By default, the Sails session store is in memory. Therefore, when you close the Sails server, the current session store moves on to session heaven (e.g. the session store disappears). When Sails is restarted, although a user agent request contains a Sails.sid in the cookie, the sid is no longer in the session store. Therefore, a new sid will be generated and replaced in the cookie. The Sails.sid will also change if the user agent cookie expires or is removed.

The lifespan of a Sails cookie can be changed from its default setting (e.g. never expires) to a new setting by accessing the cookie.maxAge property in projectName/config/session.js.

Using Redis as the session store

Redis is a key-value database package that can be used as a session store that is separate from the Sails instance. This configuration for sessions has two benefits. The first is that the session store will remain viable between Sails restarts. The second is that if you have multiple Sails instances behind a load balancer, all of the instances can point to a single consolidated session store.

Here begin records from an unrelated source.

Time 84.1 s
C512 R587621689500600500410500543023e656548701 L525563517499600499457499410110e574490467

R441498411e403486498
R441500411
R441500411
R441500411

To enable Redis as a session store open projectName/config/session.js in your favorite text editor and uncomment the adapter property. That's it. During development as long as you have a Redis instance running on the same machine as your Sails instance your session store will use Redis. You can point to a different Redis instance by configuring the following optional properties in projectName/config/session.js:

  // host: 'localhost',
  // port: 6379,
  // ttl: <redis session TTL in seconds>,
  // db: 0,
  // pass: <redis auth password>,
  // prefix: 'sess:',

For more information on configuring these properties go to https://github.com/tj/connect-redis.

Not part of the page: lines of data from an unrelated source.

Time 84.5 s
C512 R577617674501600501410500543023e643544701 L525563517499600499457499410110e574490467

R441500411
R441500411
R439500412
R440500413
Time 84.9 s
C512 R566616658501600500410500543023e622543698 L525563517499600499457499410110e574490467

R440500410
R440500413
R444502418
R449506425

Nerdy details of how the session cookie is created

The value for the cookie is created by first hashing the sid with a configurable secret which is just a long string.

You can change the session secret property in projectName/config/session.js.

The Sails sid (e.g. Sails.sid) then becomes a combination of the plain sid followed by a hash of the sid plus the secret. To take this out of the world of abstraction, let's use an example. Sails creates a sid of 234lj232hg234jluy32UUYUHH and a session secret of 9238cca11a83d473e10981c49c4f. These values are simply two strings that Sails combine and hash to create a signature of AuSosBAbL9t3Ev44EofZtIpiMuV7fB2oi. So the Sails.sid becomes 234lj232hg234jluy32UUYUHH.AuSosBAbL9t3Ev44EofZtIpiMuV7fB2oi and is stored in the user agent cookie by sending a set-cookie property in the response header.

What does this prevent? It prevents a user from guessing the sid as well as prevents a evil doer from spoofing a user into making an authetication request with a sid that the evil doer knows. This could allow the evil doer to use the sid to do bad things while the user is authenticated via the session.